Should you care? This issue is specific to firmware in the CMT server line, and it depends on your model:

• T5140,T5240 (2-socket 128-CPU): Definitely verify and upgrade your firmware if needed; get the latest version of patch 136936.
• T5120,T5220 (1-socket, 64-CPU): I have not observed the scalability bottleneck on this smaller system, but you may get a small performance boost by upgrading; get the latest version of patch 136932.
• T1000, T2000 (1-socket, 32-CPU) - probably not an issue, the system is too small.
• T5440 (4-socket, 256-CPU): not an issue, as the first units shipped already contained a later version of the firmware containing the fix.

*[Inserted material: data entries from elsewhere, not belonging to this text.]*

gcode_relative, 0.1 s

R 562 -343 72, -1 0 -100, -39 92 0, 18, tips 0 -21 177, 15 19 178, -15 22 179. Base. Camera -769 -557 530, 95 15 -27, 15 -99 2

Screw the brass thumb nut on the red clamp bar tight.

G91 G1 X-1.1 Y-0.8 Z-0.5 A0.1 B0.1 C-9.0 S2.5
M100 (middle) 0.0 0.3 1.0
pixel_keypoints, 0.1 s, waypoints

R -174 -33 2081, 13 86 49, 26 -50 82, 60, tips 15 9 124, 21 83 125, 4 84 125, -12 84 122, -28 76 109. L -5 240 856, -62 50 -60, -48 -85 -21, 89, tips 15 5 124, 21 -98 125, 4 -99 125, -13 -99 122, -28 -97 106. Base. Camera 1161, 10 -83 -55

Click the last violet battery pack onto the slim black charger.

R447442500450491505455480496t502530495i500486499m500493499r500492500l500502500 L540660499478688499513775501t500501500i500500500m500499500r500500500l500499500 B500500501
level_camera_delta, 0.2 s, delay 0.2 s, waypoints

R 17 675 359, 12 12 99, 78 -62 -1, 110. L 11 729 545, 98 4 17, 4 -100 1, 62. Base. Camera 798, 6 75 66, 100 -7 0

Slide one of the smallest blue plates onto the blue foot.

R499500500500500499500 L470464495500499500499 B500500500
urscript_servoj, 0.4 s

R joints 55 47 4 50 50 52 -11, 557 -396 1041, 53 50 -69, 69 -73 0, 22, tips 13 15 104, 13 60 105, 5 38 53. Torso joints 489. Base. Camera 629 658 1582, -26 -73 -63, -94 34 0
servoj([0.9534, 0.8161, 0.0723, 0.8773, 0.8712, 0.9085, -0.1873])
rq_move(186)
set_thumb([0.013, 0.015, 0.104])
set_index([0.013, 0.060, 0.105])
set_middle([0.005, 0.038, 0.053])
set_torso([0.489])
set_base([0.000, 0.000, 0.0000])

The CR is: 6669222 lock in mmu_miss can be eliminated to reduce contention
It was fixed in Sun System Firmware version 7.1.3.d.
To show the version of firmware installed on your system, log in to the service processor and verify you have version 7.1.3.d or later:

sc> showhost
Sun System Firmware 7.1.3.d 2008/07/11 08:55
...

To upgrade your firmware:

1. Go to http://sunsolve.sun.com
2. lick on Patches and Updates link
3. Type the patch number in the PatchFinder Form (eg 136936 for the T5140 or T5240)
4. Push Find Patch button
5. Click on the "Download Patch" link near the top.
6. Unzip the download and refer to the Install.info file for instructions

If you have never upgraded firmware before, read the documentation and be careful!